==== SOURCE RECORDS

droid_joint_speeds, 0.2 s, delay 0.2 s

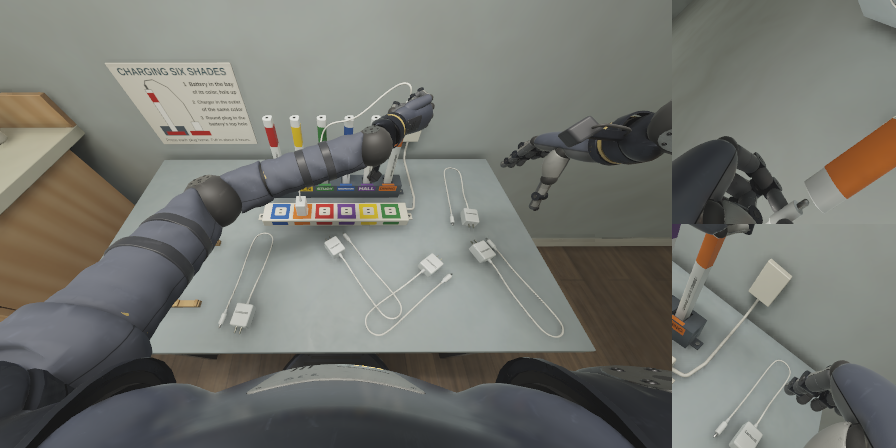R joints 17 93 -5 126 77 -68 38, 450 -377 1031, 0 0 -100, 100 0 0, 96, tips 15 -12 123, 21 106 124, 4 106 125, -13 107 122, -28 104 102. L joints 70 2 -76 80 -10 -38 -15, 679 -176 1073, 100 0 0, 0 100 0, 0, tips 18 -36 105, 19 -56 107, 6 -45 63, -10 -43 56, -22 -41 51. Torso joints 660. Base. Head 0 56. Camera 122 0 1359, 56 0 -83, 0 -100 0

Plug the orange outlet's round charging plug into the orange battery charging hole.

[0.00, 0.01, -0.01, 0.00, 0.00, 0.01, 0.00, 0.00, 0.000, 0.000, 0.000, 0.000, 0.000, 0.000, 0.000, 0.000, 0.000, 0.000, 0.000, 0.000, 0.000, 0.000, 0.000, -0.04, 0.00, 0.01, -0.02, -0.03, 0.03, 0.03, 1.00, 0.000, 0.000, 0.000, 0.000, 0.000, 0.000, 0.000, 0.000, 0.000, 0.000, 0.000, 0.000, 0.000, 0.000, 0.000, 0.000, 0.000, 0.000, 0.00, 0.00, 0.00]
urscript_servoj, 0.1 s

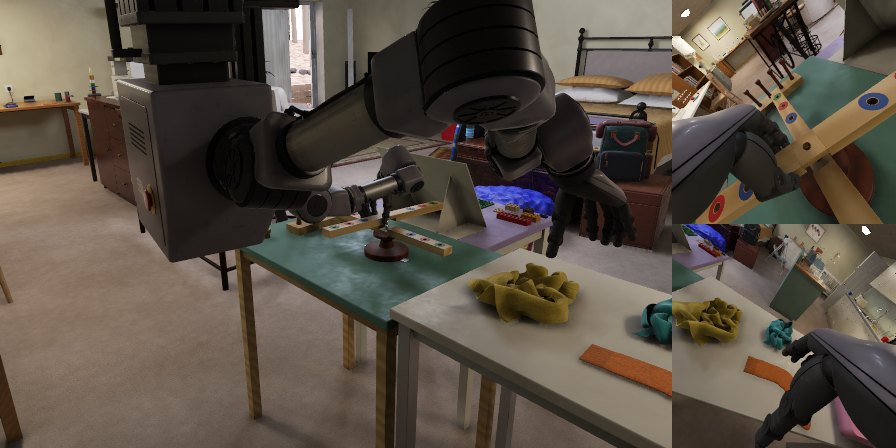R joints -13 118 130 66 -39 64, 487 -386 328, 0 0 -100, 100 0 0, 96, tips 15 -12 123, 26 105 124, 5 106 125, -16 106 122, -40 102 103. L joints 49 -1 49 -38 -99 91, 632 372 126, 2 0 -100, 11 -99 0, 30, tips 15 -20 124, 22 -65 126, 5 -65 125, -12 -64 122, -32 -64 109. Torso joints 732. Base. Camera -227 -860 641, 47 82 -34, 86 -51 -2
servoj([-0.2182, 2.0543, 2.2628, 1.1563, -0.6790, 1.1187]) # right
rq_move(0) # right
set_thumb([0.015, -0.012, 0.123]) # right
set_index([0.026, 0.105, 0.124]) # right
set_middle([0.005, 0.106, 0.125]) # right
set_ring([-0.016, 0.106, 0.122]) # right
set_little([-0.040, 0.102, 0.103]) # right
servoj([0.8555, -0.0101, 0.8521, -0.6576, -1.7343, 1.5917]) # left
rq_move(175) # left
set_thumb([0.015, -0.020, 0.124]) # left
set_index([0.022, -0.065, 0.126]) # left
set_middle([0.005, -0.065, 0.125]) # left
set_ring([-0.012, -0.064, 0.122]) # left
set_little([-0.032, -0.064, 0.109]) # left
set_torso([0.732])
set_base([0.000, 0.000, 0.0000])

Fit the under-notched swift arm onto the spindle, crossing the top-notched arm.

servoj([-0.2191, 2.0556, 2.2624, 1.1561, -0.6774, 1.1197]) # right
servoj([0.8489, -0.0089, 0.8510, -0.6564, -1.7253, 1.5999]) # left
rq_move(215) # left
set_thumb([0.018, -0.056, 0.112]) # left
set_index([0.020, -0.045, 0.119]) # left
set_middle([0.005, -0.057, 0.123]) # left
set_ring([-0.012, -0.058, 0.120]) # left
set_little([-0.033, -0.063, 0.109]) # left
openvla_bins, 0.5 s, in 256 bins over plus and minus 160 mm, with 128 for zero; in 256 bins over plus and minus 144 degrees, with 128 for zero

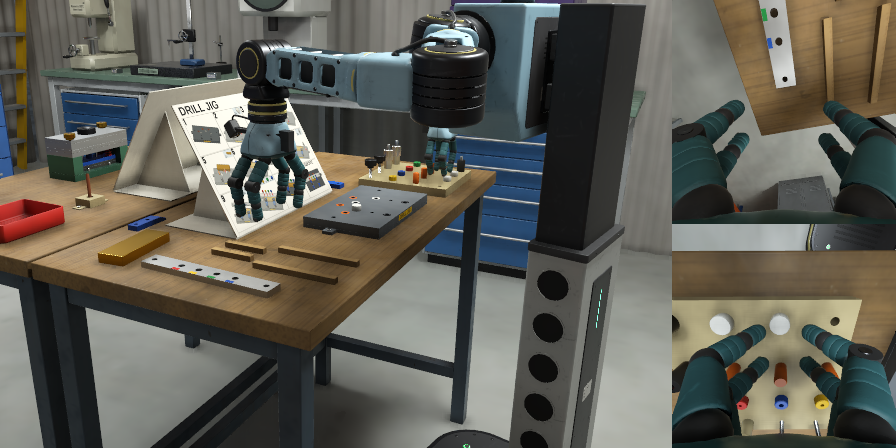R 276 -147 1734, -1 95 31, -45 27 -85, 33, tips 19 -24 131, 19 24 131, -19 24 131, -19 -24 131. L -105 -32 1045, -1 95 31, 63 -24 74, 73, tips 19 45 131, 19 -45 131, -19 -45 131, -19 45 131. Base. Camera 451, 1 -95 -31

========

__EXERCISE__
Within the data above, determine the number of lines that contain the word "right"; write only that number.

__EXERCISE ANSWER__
8